Direct evidence for the presence of a semiquinonate ligand in the X complexes was provided by rR studies. The rR spectrum of 1 (Figure 5) displays an intense peak at 1392 cm–1 that is not evident in the precursor spectrum; 2 exhibits a similar feature at 1382 cm–1 (Figure S6 in the SI). Both peaks are strongly enhanced by excitation into the near-UV absorption bands.

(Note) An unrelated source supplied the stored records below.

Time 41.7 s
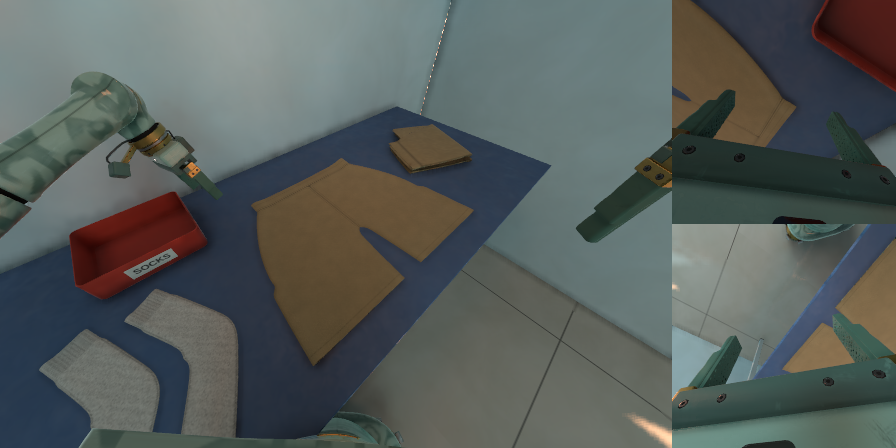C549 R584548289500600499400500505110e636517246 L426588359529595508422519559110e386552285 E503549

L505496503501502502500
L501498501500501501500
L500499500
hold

Coordinated SQ radicals typically display an intense peak in the 1400–1500 cm–1 region that arises primarily from stretching motions of the C–O bonds.[6e,14] While the observed X frequencies fall slightly below this range, the C–O bonds of the semiquinonate ring are likely weakened by charge donation from the phenolate moiety of the J ligand. This conclusion is supported by DFT frequency calculations with the 1 model, which predict a mode at 1407 cm–1 with mixed ν(O–C) and ring-breathing character.

Figure 5

rR spectra obtained with 413.1 nm excitation (40 mW) of 1 (black) and 1 (red) in frozen CD2Cl2 solutions. Peaks with an asterisk (*) arise from solvent.

In summary, two mononuclear iron(II) complexes (1 and 2) featuring juglone-derived ligands have been prepared and examined with crystallographic and electrochemical methods. Treatment with strong one-electron reductants gives rise to species X, with coordinated pSQ radicals ferromagnetically coupled to high-spin ferrous centers. Current efforts are focused on the preparation of species with greater distances between the iron- and ligand-based spins, thus permitting studies of long-range FeII–SQ• interactions like those found in PSII.